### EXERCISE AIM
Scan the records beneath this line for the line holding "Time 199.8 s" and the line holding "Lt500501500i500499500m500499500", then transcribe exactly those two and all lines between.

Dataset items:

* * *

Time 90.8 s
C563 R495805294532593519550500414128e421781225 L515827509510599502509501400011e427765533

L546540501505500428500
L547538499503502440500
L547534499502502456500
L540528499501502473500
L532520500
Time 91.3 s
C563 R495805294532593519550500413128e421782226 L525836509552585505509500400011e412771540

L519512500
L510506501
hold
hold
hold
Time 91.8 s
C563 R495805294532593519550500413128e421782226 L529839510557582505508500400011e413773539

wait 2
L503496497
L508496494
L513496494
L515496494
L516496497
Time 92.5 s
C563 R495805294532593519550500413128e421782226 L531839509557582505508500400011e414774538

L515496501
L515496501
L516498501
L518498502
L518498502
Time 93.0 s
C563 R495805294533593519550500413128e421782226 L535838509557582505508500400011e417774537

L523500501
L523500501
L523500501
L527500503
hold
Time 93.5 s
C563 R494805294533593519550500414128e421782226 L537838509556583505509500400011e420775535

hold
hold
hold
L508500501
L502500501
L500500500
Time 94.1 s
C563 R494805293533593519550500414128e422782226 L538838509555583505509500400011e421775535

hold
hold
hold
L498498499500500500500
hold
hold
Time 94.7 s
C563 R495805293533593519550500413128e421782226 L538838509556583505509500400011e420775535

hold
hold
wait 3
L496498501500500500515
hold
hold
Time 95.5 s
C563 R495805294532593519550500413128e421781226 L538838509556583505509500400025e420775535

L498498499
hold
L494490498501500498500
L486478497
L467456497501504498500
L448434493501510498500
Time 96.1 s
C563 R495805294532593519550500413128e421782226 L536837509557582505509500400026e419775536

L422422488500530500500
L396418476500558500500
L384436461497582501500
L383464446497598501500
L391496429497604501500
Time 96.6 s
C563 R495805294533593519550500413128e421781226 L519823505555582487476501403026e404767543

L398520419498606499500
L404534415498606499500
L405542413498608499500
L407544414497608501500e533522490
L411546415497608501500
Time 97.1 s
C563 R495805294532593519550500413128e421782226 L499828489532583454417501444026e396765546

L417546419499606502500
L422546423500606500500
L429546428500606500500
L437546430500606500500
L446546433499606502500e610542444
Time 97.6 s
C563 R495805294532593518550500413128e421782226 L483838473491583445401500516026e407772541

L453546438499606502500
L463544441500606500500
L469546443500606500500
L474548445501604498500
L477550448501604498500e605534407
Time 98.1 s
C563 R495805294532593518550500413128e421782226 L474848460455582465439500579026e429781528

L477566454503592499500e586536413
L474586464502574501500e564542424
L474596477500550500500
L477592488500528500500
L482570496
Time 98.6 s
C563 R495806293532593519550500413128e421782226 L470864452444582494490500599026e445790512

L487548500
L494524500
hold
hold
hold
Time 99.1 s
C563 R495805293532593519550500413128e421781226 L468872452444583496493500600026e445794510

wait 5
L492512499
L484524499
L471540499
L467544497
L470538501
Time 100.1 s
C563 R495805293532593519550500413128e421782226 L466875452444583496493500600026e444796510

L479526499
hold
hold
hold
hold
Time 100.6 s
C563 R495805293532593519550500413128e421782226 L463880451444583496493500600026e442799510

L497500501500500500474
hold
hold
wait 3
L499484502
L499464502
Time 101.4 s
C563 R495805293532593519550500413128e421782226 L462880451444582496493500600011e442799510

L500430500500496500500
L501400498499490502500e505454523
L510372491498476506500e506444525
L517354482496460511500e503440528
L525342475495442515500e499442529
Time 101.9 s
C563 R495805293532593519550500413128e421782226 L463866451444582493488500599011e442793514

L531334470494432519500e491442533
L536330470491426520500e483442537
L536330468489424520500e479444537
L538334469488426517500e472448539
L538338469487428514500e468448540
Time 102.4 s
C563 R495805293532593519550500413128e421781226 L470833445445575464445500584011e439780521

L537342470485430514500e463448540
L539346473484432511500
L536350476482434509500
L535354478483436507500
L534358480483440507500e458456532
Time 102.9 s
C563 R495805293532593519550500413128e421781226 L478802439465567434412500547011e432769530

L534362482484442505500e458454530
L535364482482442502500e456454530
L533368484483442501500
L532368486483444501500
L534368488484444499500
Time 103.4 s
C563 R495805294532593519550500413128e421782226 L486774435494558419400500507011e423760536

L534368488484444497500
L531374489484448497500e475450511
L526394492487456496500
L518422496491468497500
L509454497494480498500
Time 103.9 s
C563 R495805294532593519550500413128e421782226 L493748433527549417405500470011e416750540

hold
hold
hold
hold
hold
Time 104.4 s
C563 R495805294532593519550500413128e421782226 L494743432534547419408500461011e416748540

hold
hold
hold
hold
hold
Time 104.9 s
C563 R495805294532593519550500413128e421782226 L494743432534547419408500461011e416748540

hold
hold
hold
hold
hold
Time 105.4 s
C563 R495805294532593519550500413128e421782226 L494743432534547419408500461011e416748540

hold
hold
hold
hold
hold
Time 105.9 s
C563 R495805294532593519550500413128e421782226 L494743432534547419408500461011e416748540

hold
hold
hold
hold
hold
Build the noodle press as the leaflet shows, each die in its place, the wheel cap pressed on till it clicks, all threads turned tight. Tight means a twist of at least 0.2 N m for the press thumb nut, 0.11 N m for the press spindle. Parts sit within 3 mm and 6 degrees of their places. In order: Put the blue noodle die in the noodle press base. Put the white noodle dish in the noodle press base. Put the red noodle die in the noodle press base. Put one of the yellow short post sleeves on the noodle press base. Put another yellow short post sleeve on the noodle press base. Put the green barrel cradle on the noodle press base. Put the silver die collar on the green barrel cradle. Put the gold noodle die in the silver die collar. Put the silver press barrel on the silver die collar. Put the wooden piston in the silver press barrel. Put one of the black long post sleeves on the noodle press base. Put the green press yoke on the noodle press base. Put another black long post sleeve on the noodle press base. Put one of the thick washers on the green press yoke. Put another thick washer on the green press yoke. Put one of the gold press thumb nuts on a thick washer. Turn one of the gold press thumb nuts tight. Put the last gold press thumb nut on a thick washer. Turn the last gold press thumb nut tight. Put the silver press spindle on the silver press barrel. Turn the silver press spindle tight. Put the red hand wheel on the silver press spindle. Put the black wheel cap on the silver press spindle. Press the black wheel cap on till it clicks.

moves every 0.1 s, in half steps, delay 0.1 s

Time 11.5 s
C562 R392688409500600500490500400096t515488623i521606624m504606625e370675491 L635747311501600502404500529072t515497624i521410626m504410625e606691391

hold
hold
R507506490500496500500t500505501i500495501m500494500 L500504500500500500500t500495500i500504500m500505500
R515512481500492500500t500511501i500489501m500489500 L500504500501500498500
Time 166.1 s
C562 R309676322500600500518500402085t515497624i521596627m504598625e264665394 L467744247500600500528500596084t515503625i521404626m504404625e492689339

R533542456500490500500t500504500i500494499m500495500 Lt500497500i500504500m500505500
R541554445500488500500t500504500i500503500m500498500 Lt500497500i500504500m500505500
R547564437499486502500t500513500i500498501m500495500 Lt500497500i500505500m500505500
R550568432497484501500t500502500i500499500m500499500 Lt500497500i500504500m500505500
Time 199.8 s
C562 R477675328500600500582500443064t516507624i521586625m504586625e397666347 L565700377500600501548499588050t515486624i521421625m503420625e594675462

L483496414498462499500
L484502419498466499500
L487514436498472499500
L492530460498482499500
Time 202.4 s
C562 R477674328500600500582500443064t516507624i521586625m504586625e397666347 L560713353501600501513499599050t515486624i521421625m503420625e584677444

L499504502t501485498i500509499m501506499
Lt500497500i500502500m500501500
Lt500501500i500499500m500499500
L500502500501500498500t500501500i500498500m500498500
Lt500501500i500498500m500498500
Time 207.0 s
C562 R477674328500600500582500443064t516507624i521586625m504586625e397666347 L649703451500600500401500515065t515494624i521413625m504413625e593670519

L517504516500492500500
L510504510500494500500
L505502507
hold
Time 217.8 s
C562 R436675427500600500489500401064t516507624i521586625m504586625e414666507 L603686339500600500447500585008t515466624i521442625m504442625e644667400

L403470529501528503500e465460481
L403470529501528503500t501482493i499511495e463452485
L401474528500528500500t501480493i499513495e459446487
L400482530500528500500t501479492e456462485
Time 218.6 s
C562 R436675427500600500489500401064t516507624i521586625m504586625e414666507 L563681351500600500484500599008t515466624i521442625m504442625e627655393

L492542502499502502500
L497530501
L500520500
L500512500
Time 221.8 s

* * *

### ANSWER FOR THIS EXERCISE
Time 199.8 s
C562 R477675328500600500582500443064t516507624i521586625m504586625e397666347 L565700377500600501548499588050t515486624i521421625m503420625e594675462

L483496414498462499500
L484502419498466499500
L487514436498472499500
L492530460498482499500
Time 202.4 s
C562 R477674328500600500582500443064t516507624i521586625m504586625e397666347 L560713353501600501513499599050t515486624i521421625m503420625e584677444

L499504502t501485498i500509499m501506499
Lt500497500i500502500m500501500
Lt500501500i500499500m500499500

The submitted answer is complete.